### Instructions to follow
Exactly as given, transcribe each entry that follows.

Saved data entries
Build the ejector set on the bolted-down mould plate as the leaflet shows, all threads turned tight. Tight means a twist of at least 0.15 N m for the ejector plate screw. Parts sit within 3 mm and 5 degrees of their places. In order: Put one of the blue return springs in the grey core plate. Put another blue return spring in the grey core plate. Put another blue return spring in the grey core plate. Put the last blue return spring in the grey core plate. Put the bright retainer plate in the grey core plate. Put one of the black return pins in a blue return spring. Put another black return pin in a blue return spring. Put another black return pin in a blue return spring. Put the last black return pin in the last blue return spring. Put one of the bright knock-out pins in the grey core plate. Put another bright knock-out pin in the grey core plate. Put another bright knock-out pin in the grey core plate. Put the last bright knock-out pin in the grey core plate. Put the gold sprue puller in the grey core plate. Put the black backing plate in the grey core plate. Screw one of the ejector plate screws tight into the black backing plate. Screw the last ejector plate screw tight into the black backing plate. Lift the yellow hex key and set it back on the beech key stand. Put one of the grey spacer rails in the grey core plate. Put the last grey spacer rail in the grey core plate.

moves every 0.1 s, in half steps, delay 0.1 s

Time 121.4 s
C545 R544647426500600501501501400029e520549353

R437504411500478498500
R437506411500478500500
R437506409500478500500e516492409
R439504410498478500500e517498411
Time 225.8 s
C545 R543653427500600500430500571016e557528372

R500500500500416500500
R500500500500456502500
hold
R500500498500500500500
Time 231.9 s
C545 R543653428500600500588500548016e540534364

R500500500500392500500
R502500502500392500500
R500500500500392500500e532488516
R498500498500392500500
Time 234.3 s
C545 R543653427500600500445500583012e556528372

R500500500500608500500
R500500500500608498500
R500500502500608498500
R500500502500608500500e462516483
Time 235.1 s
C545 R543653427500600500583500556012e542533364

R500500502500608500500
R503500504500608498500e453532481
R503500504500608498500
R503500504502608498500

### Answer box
Build the ejector set on the bolted-down mould plate as the leaflet shows, all threads turned tight. Tight means a twist of at least 0.15 N m for the ejector plate screw. Parts sit within 3 mm and 5 degrees of their places. In order: Put one of the blue return springs in the grey core plate. Put another blue return spring in the grey core plate. Put another blue return spring in the grey core plate. Put the last blue return spring in the grey core plate. Put the bright retainer plate in the grey core plate. Put one of the black return pins in a blue return spring. Put another black return pin in a blue return spring. Put another black return pin in a blue return spring. Put the last black return pin in the last blue return spring. Put one of the bright knock-out pins in the grey core plate. Put another bright knock-out pin in the grey core plate. Put another bright knock-out pin in the grey core plate. Put the last bright knock-out pin in the grey core plate. Put the gold sprue puller in the grey core plate. Put the black backing plate in the grey core plate. Screw one of the ejector plate screws tight into the black backing plate. Screw the last ejector plate screw tight into the black backing plate. Lift the yellow hex key and set it back on the beech key stand. Put one of the grey spacer rails in the grey core plate. Put the last grey spacer rail in the grey core plate.

moves every 0.1 s, in half steps, delay 0.1 s

Time 121.4 s
C545 R544647426500600501501501400029e520549353

R437504411500478498500
R437506411500478500500
R437506409500478500500e516492409
R439504410498478500500e517498411
Time 225.8 s
C545 R543653427500600500430500571016e557528372

R500500500500416500500
R500500500500456502500
hold
R500500498500500500500
Time 231.9 s
C545 R543653428500600500588500548016e540534364

R500500500500392500500
R502500502500392500500
R500500500500392500500e532488516
R498500498500392500500
Time 234.3 s
C545 R543653427500600500445500583012e556528372

R500500500500608500500
R500500500500608498500
R500500502500608498500
R500500502500608500500e462516483
Time 235.1 s
C545 R543653427500600500583500556012e542533364

R500500502500608500500
R503500504500608498500e453532481
R503500504500608498500
R503500504502608498500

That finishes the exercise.